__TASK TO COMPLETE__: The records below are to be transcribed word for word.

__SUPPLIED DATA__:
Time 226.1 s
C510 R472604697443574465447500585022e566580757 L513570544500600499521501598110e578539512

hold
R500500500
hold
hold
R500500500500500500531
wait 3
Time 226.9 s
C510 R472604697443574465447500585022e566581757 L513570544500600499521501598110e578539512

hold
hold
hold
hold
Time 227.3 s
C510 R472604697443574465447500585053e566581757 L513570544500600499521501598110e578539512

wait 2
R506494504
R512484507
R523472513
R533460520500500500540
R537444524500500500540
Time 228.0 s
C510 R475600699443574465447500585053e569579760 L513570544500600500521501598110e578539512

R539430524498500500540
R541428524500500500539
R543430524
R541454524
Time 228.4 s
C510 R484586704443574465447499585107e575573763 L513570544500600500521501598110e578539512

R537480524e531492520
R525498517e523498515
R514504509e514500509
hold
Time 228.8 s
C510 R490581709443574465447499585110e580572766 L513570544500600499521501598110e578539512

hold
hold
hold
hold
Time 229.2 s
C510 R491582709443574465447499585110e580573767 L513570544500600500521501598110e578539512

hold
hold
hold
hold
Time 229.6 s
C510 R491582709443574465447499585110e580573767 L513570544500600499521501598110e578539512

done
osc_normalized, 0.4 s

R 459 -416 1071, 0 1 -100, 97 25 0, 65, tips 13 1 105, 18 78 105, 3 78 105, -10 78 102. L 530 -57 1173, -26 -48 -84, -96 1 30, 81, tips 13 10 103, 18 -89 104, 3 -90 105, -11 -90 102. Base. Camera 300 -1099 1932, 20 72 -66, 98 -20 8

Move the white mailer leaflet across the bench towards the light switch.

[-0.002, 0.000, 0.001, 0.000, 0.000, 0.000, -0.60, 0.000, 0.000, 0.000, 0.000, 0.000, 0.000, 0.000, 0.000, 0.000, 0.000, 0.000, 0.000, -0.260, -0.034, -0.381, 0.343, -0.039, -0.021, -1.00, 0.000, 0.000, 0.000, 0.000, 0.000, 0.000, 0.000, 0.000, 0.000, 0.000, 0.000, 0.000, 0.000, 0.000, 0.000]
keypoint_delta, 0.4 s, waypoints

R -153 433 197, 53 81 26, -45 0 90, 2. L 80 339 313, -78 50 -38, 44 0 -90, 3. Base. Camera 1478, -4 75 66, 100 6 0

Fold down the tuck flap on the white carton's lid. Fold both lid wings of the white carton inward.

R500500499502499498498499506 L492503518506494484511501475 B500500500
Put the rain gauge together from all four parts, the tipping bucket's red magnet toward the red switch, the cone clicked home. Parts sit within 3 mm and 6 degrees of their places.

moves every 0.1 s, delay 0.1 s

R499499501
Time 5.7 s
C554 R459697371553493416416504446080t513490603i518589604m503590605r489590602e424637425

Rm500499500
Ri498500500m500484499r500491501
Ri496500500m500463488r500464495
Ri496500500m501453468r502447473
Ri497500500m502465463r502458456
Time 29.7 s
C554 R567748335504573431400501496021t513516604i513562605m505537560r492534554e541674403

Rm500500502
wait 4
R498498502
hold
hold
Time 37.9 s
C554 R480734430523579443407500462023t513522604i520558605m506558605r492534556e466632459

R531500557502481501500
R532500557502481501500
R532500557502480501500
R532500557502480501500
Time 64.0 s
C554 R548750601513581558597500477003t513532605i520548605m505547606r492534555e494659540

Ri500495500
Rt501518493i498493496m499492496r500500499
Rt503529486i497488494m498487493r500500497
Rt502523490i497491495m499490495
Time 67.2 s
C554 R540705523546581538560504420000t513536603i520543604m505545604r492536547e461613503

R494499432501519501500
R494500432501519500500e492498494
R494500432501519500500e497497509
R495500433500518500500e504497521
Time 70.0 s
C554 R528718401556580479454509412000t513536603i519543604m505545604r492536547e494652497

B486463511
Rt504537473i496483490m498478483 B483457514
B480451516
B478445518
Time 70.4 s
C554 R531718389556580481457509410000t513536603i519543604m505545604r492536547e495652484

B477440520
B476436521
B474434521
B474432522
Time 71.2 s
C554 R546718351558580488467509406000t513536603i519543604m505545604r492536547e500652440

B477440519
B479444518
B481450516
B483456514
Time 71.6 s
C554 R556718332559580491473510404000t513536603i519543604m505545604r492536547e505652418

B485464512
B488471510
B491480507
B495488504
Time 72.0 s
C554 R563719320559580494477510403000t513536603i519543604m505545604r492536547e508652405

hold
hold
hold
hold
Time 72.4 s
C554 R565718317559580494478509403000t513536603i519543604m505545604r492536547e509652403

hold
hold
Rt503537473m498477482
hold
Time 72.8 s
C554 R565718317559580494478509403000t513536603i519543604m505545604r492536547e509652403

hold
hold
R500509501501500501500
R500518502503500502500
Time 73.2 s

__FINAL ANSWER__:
Time 226.1 s
C510 R472604697443574465447500585022e566580757 L513570544500600499521501598110e578539512

hold
R500500500
hold
hold
R500500500500500500531
wait 3
Time 226.9 s
C510 R472604697443574465447500585022e566581757 L513570544500600499521501598110e578539512

hold
hold
hold
hold
Time 227.3 s
C510 R472604697443574465447500585053e566581757 L513570544500600499521501598110e578539512

wait 2
R506494504
R512484507
R523472513
R533460520500500500540
R537444524500500500540
Time 228.0 s
C510 R475600699443574465447500585053e569579760 L513570544500600500521501598110e578539512

R539430524498500500540
R541428524500500500539
R543430524
R541454524
Time 228.4 s
C510 R484586704443574465447499585107e575573763 L513570544500600500521501598110e578539512

R537480524e531492520
R525498517e523498515
R514504509e514500509
hold
Time 228.8 s
C510 R490581709443574465447499585110e580572766 L513570544500600499521501598110e578539512

hold
hold
hold
hold
Time 229.2 s
C510 R491582709443574465447499585110e580573767 L513570544500600500521501598110e578539512

hold
hold
hold
hold
Time 229.6 s
C510 R491582709443574465447499585110e580573767 L513570544500600499521501598110e578539512

done
osc_normalized, 0.4 s

R 459 -416 1071, 0 1 -100, 97 25 0, 65, tips 13 1 105, 18 78 105, 3 78 105, -10 78 102. L 530 -57 1173, -26 -48 -84, -96 1 30, 81, tips 13 10 103, 18 -89 104, 3 -90 105, -11 -90 102. Base. Camera 300 -1099 1932, 20 72 -66, 98 -20 8

Move the white mailer leaflet across the bench towards the light switch.

[-0.002, 0.000, 0.001, 0.000, 0.000, 0.000, -0.60, 0.000, 0.000, 0.000, 0.000, 0.000, 0.000, 0.000, 0.000, 0.000, 0.000, 0.000, 0.000, -0.260, -0.034, -0.381, 0.343, -0.039, -0.021, -1.00, 0.000, 0.000, 0.000, 0.000, 0.000, 0.000, 0.000, 0.000, 0.000, 0.000, 0.000, 0.000, 0.000, 0.000, 0.000]
keypoint_delta, 0.4 s, waypoints

R -153 433 197, 53 81 26, -45 0 90, 2. L 80 339 313, -78 50 -38, 44 0 -90, 3. Base. Camera 1478, -4 75 66, 100 6 0

Fold down the tuck flap on the white carton's lid. Fold both lid wings of the white carton inward.

R500500499502499498498499506 L492503518506494484511501475 B500500500
Put the rain gauge together from all four parts, the tipping bucket's red magnet toward the red switch, the cone clicked home. Parts sit within 3 mm and 6 degrees of their places.

moves every 0.1 s, delay 0.1 s

R499499501
Time 5.7 s
C554 R459697371553493416416504446080t513490603i518589604m503590605r489590602e424637425

Rm500499500
Ri498500500m500484499r500491501
Ri496500500m500463488r500464495
Ri496500500m501453468r502447473
Ri497500500m502465463r502458456
Time 29.7 s
C554 R567748335504573431400501496021t513516604i513562605m505537560r492534554e541674403

Rm500500502
wait 4
R498498502
hold
hold
Time 37.9 s
C554 R480734430523579443407500462023t513522604i520558605m506558605r492534556e466632459

R531500557502481501500
R532500557502481501500
R532500557502480501500
R532500557502480501500
Time 64.0 s
C554 R548750601513581558597500477003t513532605i520548605m505547606r492534555e494659540

Ri500495500
Rt501518493i498493496m499492496r500500499
Rt503529486i497488494m498487493r500500497
Rt502523490i497491495m499490495
Time 67.2 s
C554 R540705523546581538560504420000t513536603i520543604m505545604r492536547e461613503

R494499432501519501500
R494500432501519500500e492498494
R494500432501519500500e497497509
R495500433500518500500e504497521
Time 70.0 s
C554 R528718401556580479454509412000t513536603i519543604m505545604r492536547e494652497

B486463511
Rt504537473i496483490m498478483 B483457514
B480451516
B478445518
Time 70.4 s
C554 R531718389556580481457509410000t513536603i519543604m505545604r492536547e495652484

B477440520
B476436521
B474434521
B474432522
Time 71.2 s
C554 R546718351558580488467509406000t513536603i519543604m505545604r492536547e500652440

B477440519
B479444518
B481450516
B483456514
Time 71.6 s
C554 R556718332559580491473510404000t513536603i519543604m505545604r492536547e505652418

B485464512
B488471510
B491480507
B495488504
Time 72.0 s
C554 R563719320559580494477510403000t513536603i519543604m505545604r492536547e508652405

hold
hold
hold
hold
Time 72.4 s
C554 R565718317559580494478509403000t513536603i519543604m505545604r492536547e509652403

hold
hold
Rt503537473m498477482
hold
Time 72.8 s
C554 R565718317559580494478509403000t513536603i519543604m505545604r492536547e509652403

hold
hold
R500509501501500501500
R500518502503500502500
Time 73.2 s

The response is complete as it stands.